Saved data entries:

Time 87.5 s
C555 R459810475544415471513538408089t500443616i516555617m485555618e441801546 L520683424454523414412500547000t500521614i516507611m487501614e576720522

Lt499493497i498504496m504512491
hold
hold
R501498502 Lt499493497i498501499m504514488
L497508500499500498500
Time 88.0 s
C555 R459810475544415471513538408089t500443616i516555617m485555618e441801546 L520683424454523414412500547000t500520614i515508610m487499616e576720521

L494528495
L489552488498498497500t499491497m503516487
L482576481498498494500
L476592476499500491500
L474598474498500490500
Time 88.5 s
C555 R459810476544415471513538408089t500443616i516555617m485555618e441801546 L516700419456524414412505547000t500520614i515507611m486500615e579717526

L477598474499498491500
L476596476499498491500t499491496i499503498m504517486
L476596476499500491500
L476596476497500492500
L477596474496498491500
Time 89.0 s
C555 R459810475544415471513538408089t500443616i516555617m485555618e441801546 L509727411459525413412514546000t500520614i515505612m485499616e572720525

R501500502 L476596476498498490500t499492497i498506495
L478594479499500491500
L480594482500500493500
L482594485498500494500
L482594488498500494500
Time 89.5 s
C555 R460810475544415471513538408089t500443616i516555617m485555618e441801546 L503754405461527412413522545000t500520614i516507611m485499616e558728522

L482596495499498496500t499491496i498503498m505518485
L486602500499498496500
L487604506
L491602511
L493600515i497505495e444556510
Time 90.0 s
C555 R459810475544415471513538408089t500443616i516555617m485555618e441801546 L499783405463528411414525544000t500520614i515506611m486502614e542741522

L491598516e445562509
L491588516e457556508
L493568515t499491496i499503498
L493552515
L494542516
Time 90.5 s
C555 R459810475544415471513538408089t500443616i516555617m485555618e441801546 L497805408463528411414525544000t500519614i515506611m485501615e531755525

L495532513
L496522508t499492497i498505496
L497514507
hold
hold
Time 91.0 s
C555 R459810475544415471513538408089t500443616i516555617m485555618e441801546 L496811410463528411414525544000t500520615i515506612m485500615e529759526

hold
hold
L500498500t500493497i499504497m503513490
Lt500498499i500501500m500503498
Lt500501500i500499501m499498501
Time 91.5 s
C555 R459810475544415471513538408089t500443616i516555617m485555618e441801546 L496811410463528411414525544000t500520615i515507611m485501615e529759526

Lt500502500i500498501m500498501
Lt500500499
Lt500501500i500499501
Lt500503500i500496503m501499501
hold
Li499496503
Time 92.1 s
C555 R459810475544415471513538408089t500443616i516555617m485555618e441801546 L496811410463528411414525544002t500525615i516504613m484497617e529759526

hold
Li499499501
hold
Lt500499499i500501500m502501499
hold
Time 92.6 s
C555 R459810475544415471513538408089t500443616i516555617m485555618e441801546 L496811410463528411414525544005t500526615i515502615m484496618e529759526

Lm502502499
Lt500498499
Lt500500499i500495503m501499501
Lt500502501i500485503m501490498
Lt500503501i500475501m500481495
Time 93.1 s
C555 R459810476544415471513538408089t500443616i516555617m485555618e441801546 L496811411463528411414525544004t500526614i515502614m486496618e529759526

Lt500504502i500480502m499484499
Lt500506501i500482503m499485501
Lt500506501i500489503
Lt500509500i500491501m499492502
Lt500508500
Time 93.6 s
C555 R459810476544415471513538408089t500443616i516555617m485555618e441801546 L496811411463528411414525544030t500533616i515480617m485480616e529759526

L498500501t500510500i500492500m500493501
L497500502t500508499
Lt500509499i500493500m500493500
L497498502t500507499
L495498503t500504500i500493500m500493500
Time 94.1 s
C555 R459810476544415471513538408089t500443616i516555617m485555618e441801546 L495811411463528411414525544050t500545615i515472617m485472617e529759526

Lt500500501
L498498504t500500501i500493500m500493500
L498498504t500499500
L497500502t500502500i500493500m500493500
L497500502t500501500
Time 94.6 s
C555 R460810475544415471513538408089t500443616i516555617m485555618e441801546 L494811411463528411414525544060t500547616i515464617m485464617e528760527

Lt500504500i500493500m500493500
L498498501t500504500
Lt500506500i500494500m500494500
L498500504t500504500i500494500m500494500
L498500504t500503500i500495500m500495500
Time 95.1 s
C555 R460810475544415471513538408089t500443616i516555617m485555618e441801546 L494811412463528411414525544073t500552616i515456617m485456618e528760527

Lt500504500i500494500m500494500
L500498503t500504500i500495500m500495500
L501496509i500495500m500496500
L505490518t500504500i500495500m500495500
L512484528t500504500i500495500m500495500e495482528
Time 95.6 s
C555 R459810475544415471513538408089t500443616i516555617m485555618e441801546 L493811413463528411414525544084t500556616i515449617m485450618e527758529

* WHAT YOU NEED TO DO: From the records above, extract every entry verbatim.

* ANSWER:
Time 87.5 s
C555 R459810475544415471513538408089t500443616i516555617m485555618e441801546 L520683424454523414412500547000t500521614i516507611m487501614e576720522

Lt499493497i498504496m504512491
hold
hold
R501498502 Lt499493497i498501499m504514488
L497508500499500498500
Time 88.0 s
C555 R459810475544415471513538408089t500443616i516555617m485555618e441801546 L520683424454523414412500547000t500520614i515508610m487499616e576720521

L494528495
L489552488498498497500t499491497m503516487
L482576481498498494500
L476592476499500491500
L474598474498500490500
Time 88.5 s
C555 R459810476544415471513538408089t500443616i516555617m485555618e441801546 L516700419456524414412505547000t500520614i515507611m486500615e579717526

L477598474499498491500
L476596476499498491500t499491496i499503498m504517486
L476596476499500491500
L476596476497500492500
L477596474496498491500
Time 89.0 s
C555 R459810475544415471513538408089t500443616i516555617m485555618e441801546 L509727411459525413412514546000t500520614i515505612m485499616e572720525

R501500502 L476596476498498490500t499492497i498506495
L478594479499500491500
L480594482500500493500
L482594485498500494500
L482594488498500494500
Time 89.5 s
C555 R460810475544415471513538408089t500443616i516555617m485555618e441801546 L503754405461527412413522545000t500520614i516507611m485499616e558728522

L482596495499498496500t499491496i498503498m505518485
L486602500499498496500
L487604506
L491602511
L493600515i497505495e444556510
Time 90.0 s
C555 R459810475544415471513538408089t500443616i516555617m485555618e441801546 L499783405463528411414525544000t500520614i515506611m486502614e542741522

L491598516e445562509
L491588516e457556508
L493568515t499491496i499503498
L493552515
L494542516
Time 90.5 s
C555 R459810475544415471513538408089t500443616i516555617m485555618e441801546 L497805408463528411414525544000t500519614i515506611m485501615e531755525

L495532513
L496522508t499492497i498505496
L497514507
hold
hold
Time 91.0 s
C555 R459810475544415471513538408089t500443616i516555617m485555618e441801546 L496811410463528411414525544000t500520615i515506612m485500615e529759526

hold
hold
L500498500t500493497i499504497m503513490
Lt500498499i500501500m500503498
Lt500501500i500499501m499498501
Time 91.5 s
C555 R459810475544415471513538408089t500443616i516555617m485555618e441801546 L496811410463528411414525544000t500520615i515507611m485501615e529759526

Lt500502500i500498501m500498501
Lt500500499
Lt500501500i500499501
Lt500503500i500496503m501499501
hold
Li499496503
Time 92.1 s
C555 R459810475544415471513538408089t500443616i516555617m485555618e441801546 L496811410463528411414525544002t500525615i516504613m484497617e529759526

hold
Li499499501
hold
Lt500499499i500501500m502501499
hold
Time 92.6 s
C555 R459810475544415471513538408089t500443616i516555617m485555618e441801546 L496811410463528411414525544005t500526615i515502615m484496618e529759526

Lm502502499
Lt500498499
Lt500500499i500495503m501499501
Lt500502501i500485503m501490498
Lt500503501i500475501m500481495
Time 93.1 s
C555 R459810476544415471513538408089t500443616i516555617m485555618e441801546 L496811411463528411414525544004t500526614i515502614m486496618e529759526

Lt500504502i500480502m499484499
Lt500506501i500482503m499485501
Lt500506501i500489503
Lt500509500i500491501m499492502
Lt500508500
Time 93.6 s
C555 R459810476544415471513538408089t500443616i516555617m485555618e441801546 L496811411463528411414525544030t500533616i515480617m485480616e529759526

L498500501t500510500i500492500m500493501
L497500502t500508499
Lt500509499i500493500m500493500
L497498502t500507499
L495498503t500504500i500493500m500493500
Time 94.1 s
C555 R459810476544415471513538408089t500443616i516555617m485555618e441801546 L495811411463528411414525544050t500545615i515472617m485472617e529759526

Lt500500501
L498498504t500500501i500493500m500493500
L498498504t500499500
L497500502t500502500i500493500m500493500
L497500502t500501500
Time 94.6 s
C555 R460810475544415471513538408089t500443616i516555617m485555618e441801546 L494811411463528411414525544060t500547616i515464617m485464617e528760527

Lt500504500i500493500m500493500
L498498501t500504500
Lt500506500i500494500m500494500
L498500504t500504500i500494500m500494500
L498500504t500503500i500495500m500495500
Time 95.1 s
C555 R460810475544415471513538408089t500443616i516555617m485555618e441801546 L494811412463528411414525544073t500552616i515456617m485456618e528760527

Lt500504500i500494500m500494500
L500498503t500504500i500495500m500495500
L501496509i500495500m500496500
L505490518t500504500i500495500m500495500
L512484528t500504500i500495500m500495500e495482528
Time 95.6 s
C555 R459810475544415471513538408089t500443616i516555617m485555618e441801546 L493811413463528411414525544084t500556616i515449617m485450618e527758529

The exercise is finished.